Браннер добродушно рассмеялся:
— Нет, в театр я не хожу. Некоторые мои коллеги развлекаются на стороне, но я не из таких.
— Если вы никуда не ходите, то что же вы делаете по вечерам?
— Занимаюсь. Сплю. Иногда иду в ресторан на шоссе номер двадцать семь; за два с половиной доллара там можно получить изрядную порцию цыплят. А я большой любитель цыплят; когда аппетит разыграется, я могу принять вполне приличный груз.
— А в ресторан вы ходите с друзьями?
— Нет, — с достоинством сказал Браннер. — Один.
— Есть у вас дети? — спросил Каверли.
— Нет. И это одна из причин, почему мы с женой не поладили. Она хотела ребенка. А я нет. Мне пришлось в детстве очень тяжко, и я не хотел, чтобы кто-нибудь другой тоже через это прошел.
— Что вы имеете в виду?
— Моя мать умерла, когда мне и двух не было, и меня вырастили отец и бабушка. Отец был инженер, работал по заказам, но дела у него шли скверно. Он был горький пьяница. Видите ли, я больше других, мне кажется, больше других чувствовал, что должен уйти. Никто меня не понимал. Я хочу сказать, что моя фамилия для всех была только фамилией старого пьяницы. Я должен был добиться, чтобы моя фамилия хоть что-нибудь да значила. И вот, когда подвернулась эта штуковина с молнией, я почувствовал себя лучше, вернее, начал чувствовать себя лучше. Теперь мое имя кое-что значит, хотя бы для некоторых.

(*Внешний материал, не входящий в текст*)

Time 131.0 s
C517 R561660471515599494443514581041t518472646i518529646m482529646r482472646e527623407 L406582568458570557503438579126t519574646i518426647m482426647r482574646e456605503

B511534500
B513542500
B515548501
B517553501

Итак, была молния, разряд чистой энергии, зигзаги которой, когда видишь ее в облаках, кажутся прожилками, вроде тех, что имеются во всем на свете — в листе растения и в морской волне, — и был одинокий, прыщавый, страдающий несварением желудка человек, чье стремление изобрести взрывную силу, способную разрушить мир, обусловлено тем же скромным желанием, какое движет девочкой-актрисой, чудаком изобретателем, провинциальным политиком: «Я только хотел, чтобы мое имя хоть что-нибудь да значило». В отличие от большинства людей он был вынужден включить в тайну смерти еще и испепеление нашей планеты. Разбуженный среди ночи раскатом грома, он был одним из немногих, кто спрашивал себя, уж не конец ли это света, до некоторой степени ускоренный его желанием прославить свое имя.